It’s important to know that data integration is mostly done using ETL tools, plain SQL, or a combination of both. ETL tools are mature technology, and many ETL tools exist. On the other hand, if streaming analytics is part of the project, it’s a good idea to check whether one of those technologies fits your requirements because reuse of such a system reduces technology heterogeneity.

Data Repository

This is the persistent storage for your data.

Architectural decision guidelines

There are lots of technologies for persisting data, and most of them are relational databases. The second largest group are NoSQL databases, with file systems (including Cloud Object Store) forming the last one. The most important questions to be asked are:

  • What is the impact of storage cost?
  • Which data types must be supported?
  • How well must point queries (on fixed or dynamic dimensions) be supported?
  • How well must range queries (on fixed or dynamic dimensions) be supported?
  • How well must full table scans be supported?
  • What skills are required?
  • What’s the requirement for fault tolerance and backup?
  • What are the constant and peak ingestion rates?
  • What amount of storage is needed?
  • What does the growth pattern look like?
  • What are the retention policies?

Technology guidelines

IBM cloud has numerous service offerings for SQL, NoSQL, and file storage. The following section explains them and provides guidelines on when to use which one.

Relational databases

Dash DB is the Db2 BLU on the Cloud offering from IBM that features column store, advanced compression, and execution on SIMD instructions sets (that is, vectorized processing). But there are other options in IBM Cloud such as Informix, PostgreSQL, and MySQL.

  • What is the impact of storage cost? Relational databases (RDBMS) have the highest requirements on storage quality. Therefore, the cost of relational storage is always the highest.

  • Which data types must be supported? Relational databases are meant for structured data. Although there are column data types for binary data that can be swapped for cheaper storage, this is just an add-on and not a core function of relational databases.

  • How well must point queries (on fixed or dynamic dimensions) be supported? RDBMS are great for point queries because an index can be created on each column.

  • How well must range queries (on fixed or dynamic dimensions) be supported? RDBMS are great for range queries because an index can be created on each column.

  • How well must full table scans be supported? RDBMS are trying to avoid full table scans in their SQL query optimizers. Therefore, performance is not optimized for full table scans (for example, contaminating page caches).

  • What skills are required? You should have SQL skills, and if a cloud offering isn’t chosen, you should also have database administrator (DBA) skills for the specific database.

  • What’s the requirement for fault tolerance and backup? RDMBS support continuous backup and crash fault tolerance. For recovery, the system might need to go offline.

  • What are the constant and peak ingestion rates? Inserts using SQL are relatively slow, especially if the target table contains many indexes that must be rebalanced and updated. Some RDBMS support bulk inserts from files by bypassing the SQL engine, but then the table usually needs to go offline for that period.
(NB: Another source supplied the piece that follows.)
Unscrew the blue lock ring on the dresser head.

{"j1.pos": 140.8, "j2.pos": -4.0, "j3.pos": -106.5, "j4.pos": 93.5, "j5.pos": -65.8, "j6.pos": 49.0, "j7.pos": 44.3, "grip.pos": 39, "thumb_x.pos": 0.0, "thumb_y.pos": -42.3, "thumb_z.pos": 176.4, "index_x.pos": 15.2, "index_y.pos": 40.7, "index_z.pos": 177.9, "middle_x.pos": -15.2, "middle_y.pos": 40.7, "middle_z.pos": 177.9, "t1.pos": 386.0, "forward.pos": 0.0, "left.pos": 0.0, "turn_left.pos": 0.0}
  • What amount of storage is needed? RDMBS perform very well to around 1 TB of data. Going beyond that is complex and needs advanced cluster setups.

  • What does the growth pattern look like? RDBMS support volume management, so continuous growth usually isn’t a problem, even at run time. For shrinking, the system might need to be taken offline.

  • What are the retention policies? RDBMS usually support automated retention mechanisms to delete old data automatically.

NoSQL databases

The most prominent NoSQL databases like Apache CouchDB, MongoDB, Redis, RethinkDB, ScyllaDB (Cassandra), and InfluxCloud are supported.

  • What is the impact of storage cost? NoSQL databases are usually storage fault-tolerant, by default. Therefore, quality requirements on storage are less, which brings down storage cost.

  • Which data types must be supported? Although NoSQL databases are meant for structured data as well, they usually use JSON as a storage format, which can be enriched with binary data. Although, a lot of binary data attached to a JSON document can bring the performance down as well.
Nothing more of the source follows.